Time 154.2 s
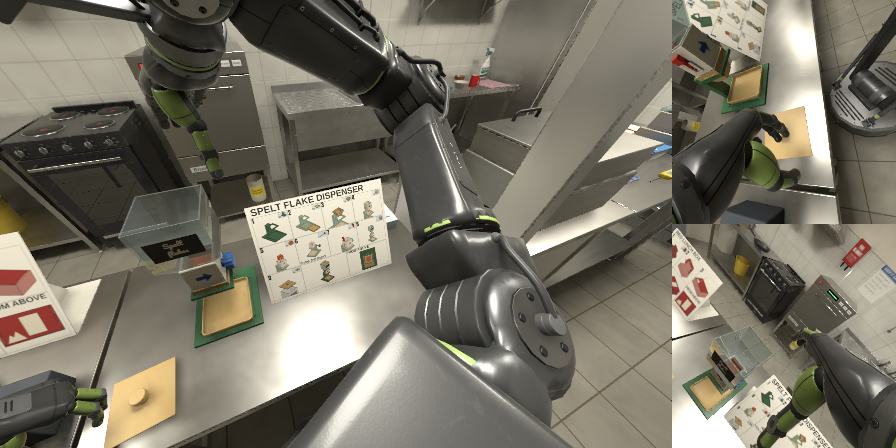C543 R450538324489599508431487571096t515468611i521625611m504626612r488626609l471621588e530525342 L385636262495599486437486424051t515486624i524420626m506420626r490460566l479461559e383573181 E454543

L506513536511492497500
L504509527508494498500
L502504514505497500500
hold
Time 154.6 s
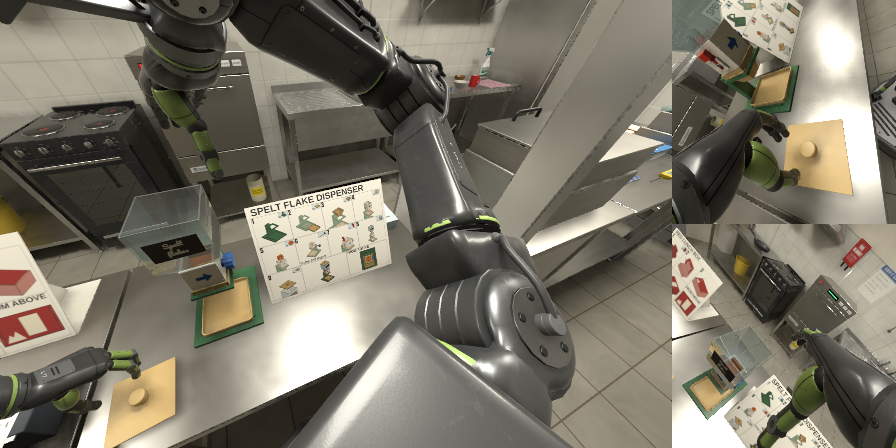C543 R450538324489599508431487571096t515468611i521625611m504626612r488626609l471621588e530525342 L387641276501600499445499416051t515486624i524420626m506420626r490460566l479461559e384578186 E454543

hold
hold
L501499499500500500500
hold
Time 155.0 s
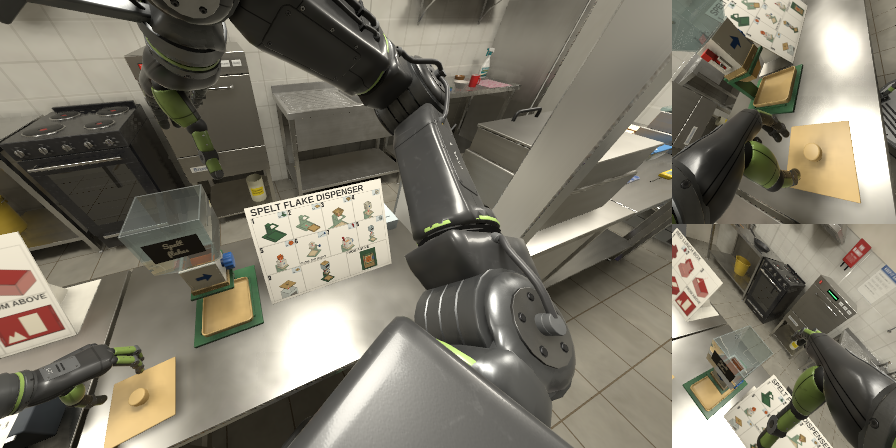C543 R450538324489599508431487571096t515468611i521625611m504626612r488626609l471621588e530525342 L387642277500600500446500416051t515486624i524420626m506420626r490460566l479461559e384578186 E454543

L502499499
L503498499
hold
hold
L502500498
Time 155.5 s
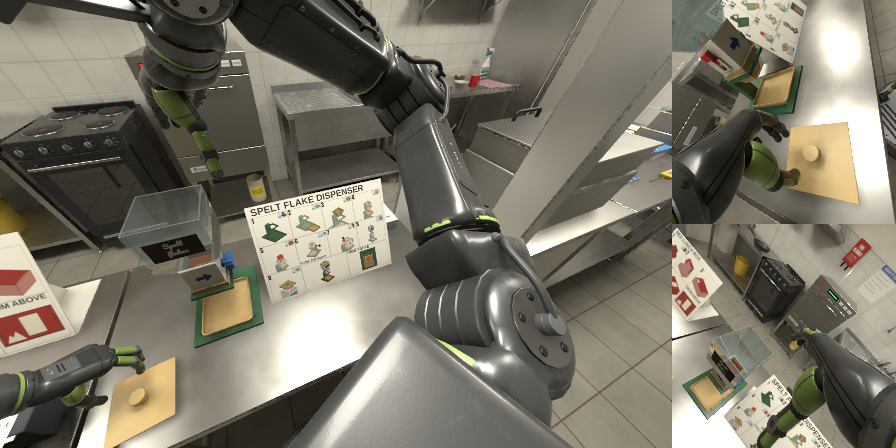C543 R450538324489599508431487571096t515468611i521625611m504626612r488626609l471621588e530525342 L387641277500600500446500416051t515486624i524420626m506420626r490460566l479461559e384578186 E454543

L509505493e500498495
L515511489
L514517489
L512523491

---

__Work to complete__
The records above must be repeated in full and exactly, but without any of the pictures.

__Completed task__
Time 154.2 s
C543 R450538324489599508431487571096t515468611i521625611m504626612r488626609l471621588e530525342 L385636262495599486437486424051t515486624i524420626m506420626r490460566l479461559e383573181 E454543

L506513536511492497500
L504509527508494498500
L502504514505497500500
hold
Time 154.6 s
C543 R450538324489599508431487571096t515468611i521625611m504626612r488626609l471621588e530525342 L387641276501600499445499416051t515486624i524420626m506420626r490460566l479461559e384578186 E454543

hold
hold
L501499499500500500500
hold
Time 155.0 s
C543 R450538324489599508431487571096t515468611i521625611m504626612r488626609l471621588e530525342 L387642277500600500446500416051t515486624i524420626m506420626r490460566l479461559e384578186 E454543

L502499499
L503498499
hold
hold
L502500498
Time 155.5 s
C543 R450538324489599508431487571096t515468611i521625611m504626612r488626609l471621588e530525342 L387641277500600500446500416051t515486624i524420626m506420626r490460566l479461559e384578186 E454543

L509505493e500498495
L515511489
L514517489
L512523491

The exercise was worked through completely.